Suspensions and Expulsions under the IDEA

            The above-described procedures apply to students who are not receiving special education services under the Individuals with Disabilities Education Act (IDEA). 20 USC § 1400 et seq.  Under the IDEA and its implementing regulations, a school district may suspend or move a student with a disability to an interim alternative educational setting for not more than 10 school days (consecutively or per school year) if under the circumstances a nondisabled student would be treated in the same manner for the same violation.

Change of Placement
            However, with respect to disciplinary removals of a student covered by the IDEA from the student’s current educational placement, a “change of placement” occurs if a student is removed for more than than ten consecutive school days; or the student has been subjected to a series of disciplinary removals totaling more than ten school days within a school year.  See 34 CFR 300.530 through 300.535.

Manifestation Determination
            If a student covered by the IDEA will be excluded from school for disciplinary reasons for over ten days (consecutively or within one school year), the IDEA requires the IEP team to make a decision within ten days of that exclusion to determine whether or not the offending behaviors were a "manifestation" of the student’s disability. 20 USC §1415(k)(4)(B),(C);  20 U.S.C. 1415(k)(1)(A) and (E).  This process, referred to as a “manifestation determination.” 34 CFR § 300.530(a) and (e). 
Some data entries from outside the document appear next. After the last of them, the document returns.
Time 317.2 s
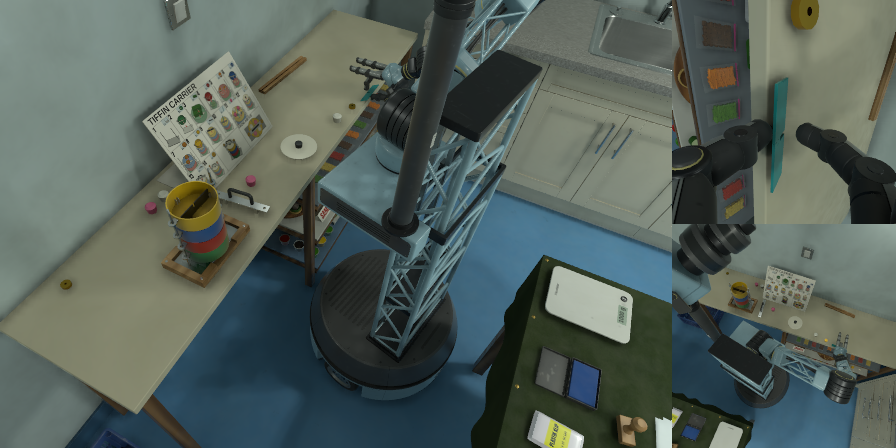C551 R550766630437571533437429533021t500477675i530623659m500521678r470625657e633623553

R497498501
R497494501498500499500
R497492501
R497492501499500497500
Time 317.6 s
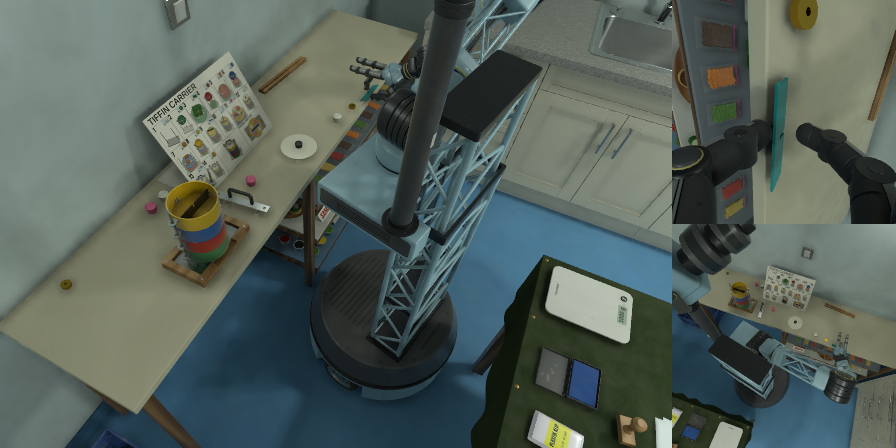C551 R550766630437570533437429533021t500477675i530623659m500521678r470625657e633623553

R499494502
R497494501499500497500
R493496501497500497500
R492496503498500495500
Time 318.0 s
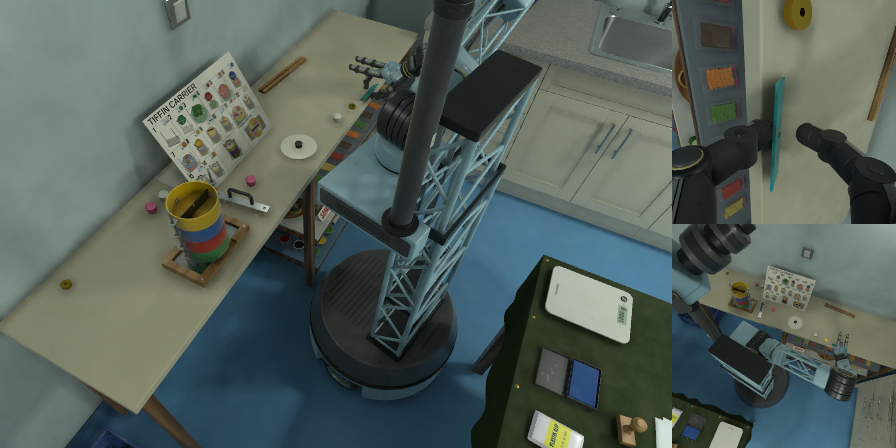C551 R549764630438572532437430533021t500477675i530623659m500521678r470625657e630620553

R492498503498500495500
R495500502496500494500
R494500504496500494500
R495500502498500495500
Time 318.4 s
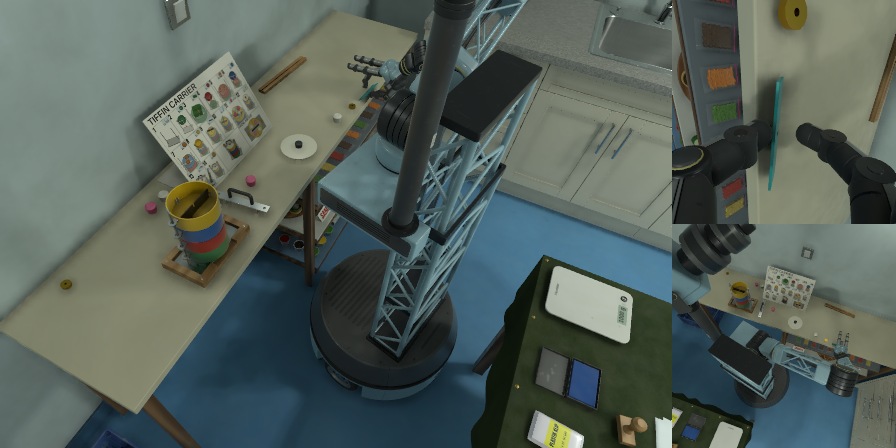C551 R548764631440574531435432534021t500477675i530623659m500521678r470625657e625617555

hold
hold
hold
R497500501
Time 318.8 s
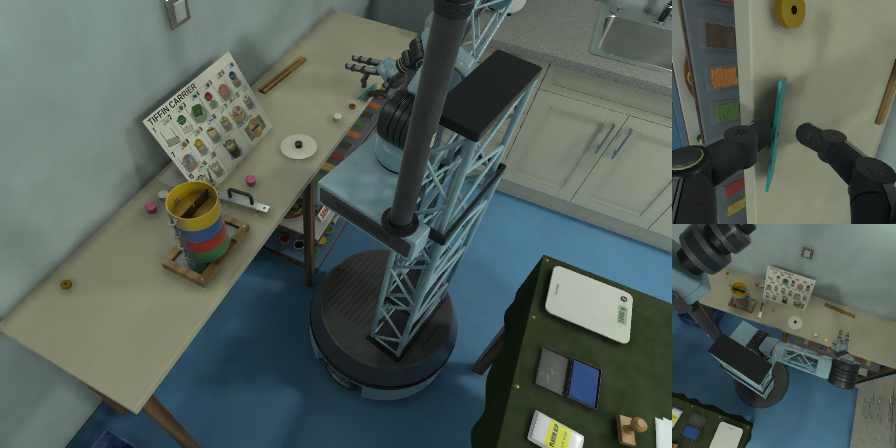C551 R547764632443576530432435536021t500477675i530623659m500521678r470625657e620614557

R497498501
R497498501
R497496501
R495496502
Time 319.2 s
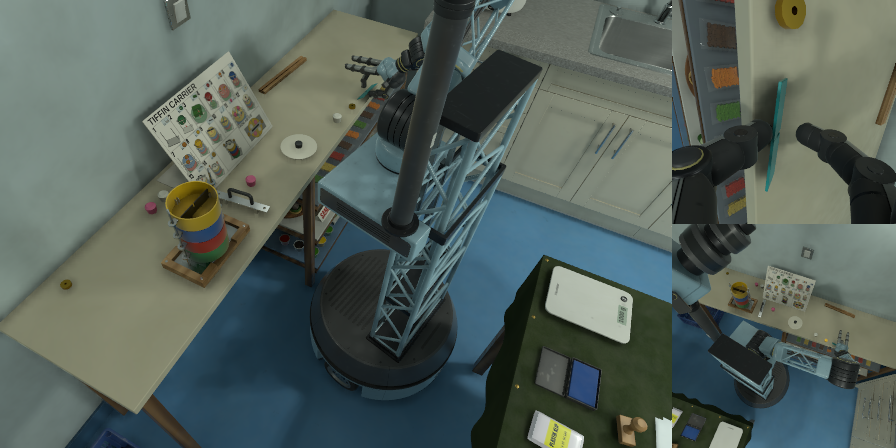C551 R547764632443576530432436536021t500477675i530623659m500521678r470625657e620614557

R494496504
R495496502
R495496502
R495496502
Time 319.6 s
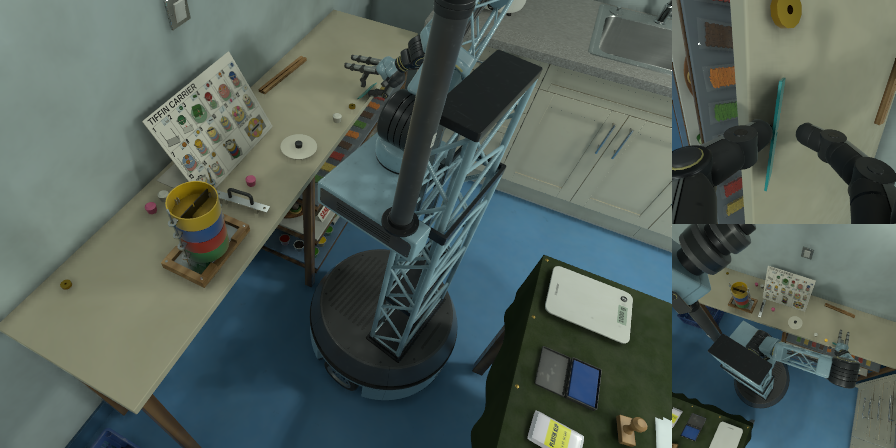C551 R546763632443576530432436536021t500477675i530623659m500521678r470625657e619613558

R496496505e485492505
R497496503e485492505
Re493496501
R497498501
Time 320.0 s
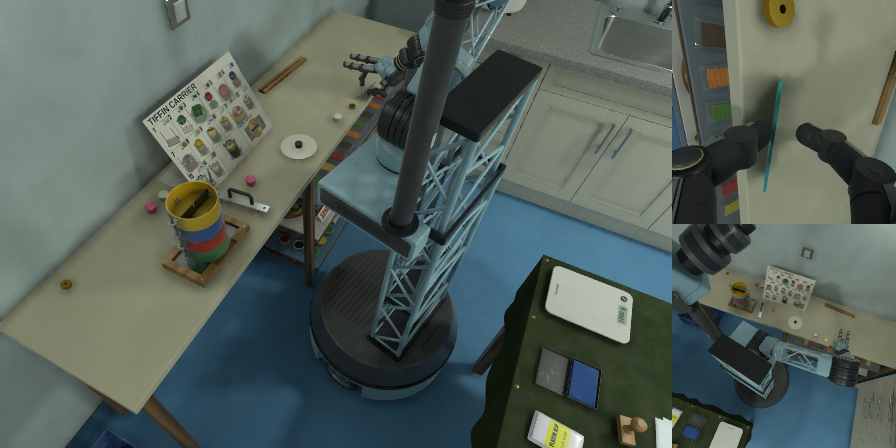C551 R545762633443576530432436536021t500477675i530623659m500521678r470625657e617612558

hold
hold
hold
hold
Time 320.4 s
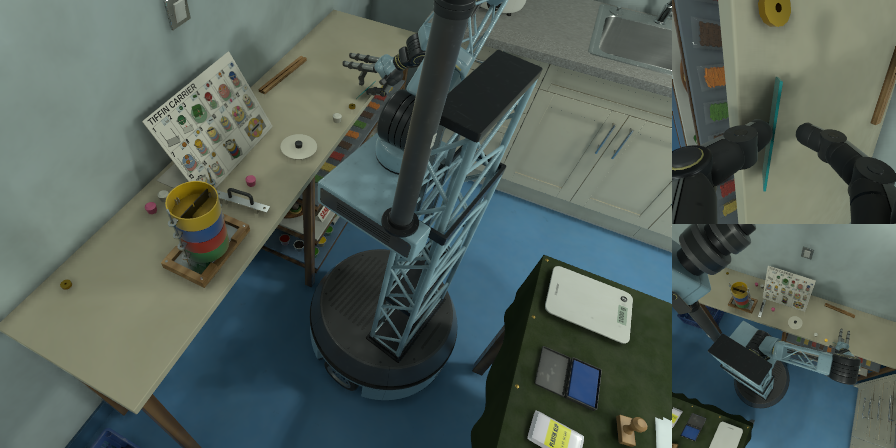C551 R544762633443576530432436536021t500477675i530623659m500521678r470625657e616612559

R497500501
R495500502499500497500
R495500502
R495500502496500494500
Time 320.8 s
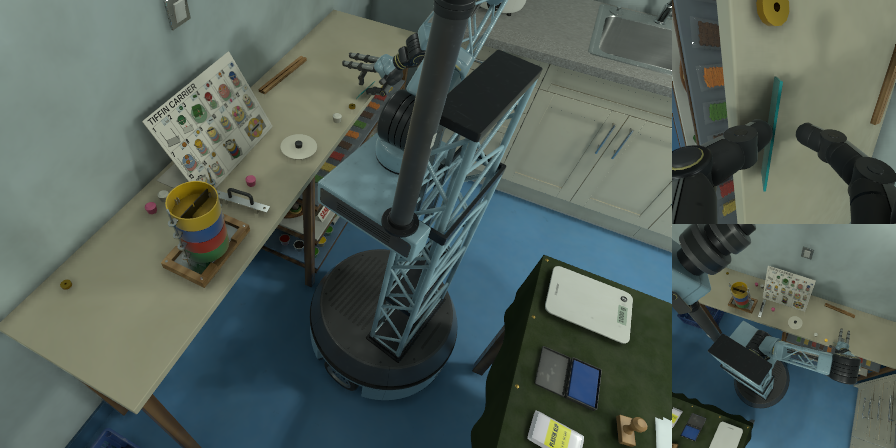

            The behavior must be determined to be a manifestation of the child’s disability if the parent and relevant members of the child’s IEP Team determine that:

·         the conduct in question was caused by, or had a direct and substantial relationship to, the child’s disability; or

·         the conduct in question was the direct result of the local educational agency’s failure to implement the IEP.

If Behavior is Determined to be a “Manifestation”
            If the IEP team determines that either of the above conditions applies, except for the following exception and the 45-day provisions described below, the school district cannot legally suspend the student beyond ten days, and the IEP team must conduct a functional behavior assessment and implement a behavior improvement plan for the student.  If a behavior improvement plan has already been developed, it must be reviewed and modified it as necessary to address the behavior.  

            Even if the IEP team determines that the behavior was a manifestation of the student’s disability, the school district may file for a due process hearing and ask the administrative law judge to order that the student receive services in an interim alternative educational placement for up to 45 days, on the basis that maintaining the student in his or her current placement "is substantially likely to result in injury to the child or to others." 20 USC § 1415(k)(3)(A). 

If Behavior is Not Determined to be a “Manifestation”
            If the team finds that the behavior was not a manifestation of the student’s disability, the school can suspend the student for the same amount of time that it would suspend a student without a disability for the same violation, but it must still provide ongoing education under the student’s IEP during the suspension.

The 45-day Rule
            Whether or not the IEP team determines that the behavior was a manifestation of the student’s disability, the IDEA specifically authorizes school districts to unilaterally (i.e., without the parent's consent) remove a student to an interim alternative educational setting for not more than 45 school days if the student carries a dangerous weapon to school or a school function, knowingly possesses, uses, sells or attempts to sell illegal drugs at school or at a school function, or inflicts serious bodily injury upon another person while at school or at a school. 20 U.S.C.S. § 1415(k)(1)(G)(i); 34 C.F.R. § 300.530(g).  The placement must include services to address the behavior for which the student is being suspended in the first place.     
            The IDEA provides that the interim alternative educational setting shall be determined by the IEP team and not the school district or AEA.  Doe v. Todd Co. Sch. Dist., 625 F.3d 459 (8th Cir. 2010), cert. den., 132 S. Ct. 367 (2011); 20 U.S.C.S. § 1415(k)(2); 34 C.F.R. §§ 300.530(d)(5), 300.531. 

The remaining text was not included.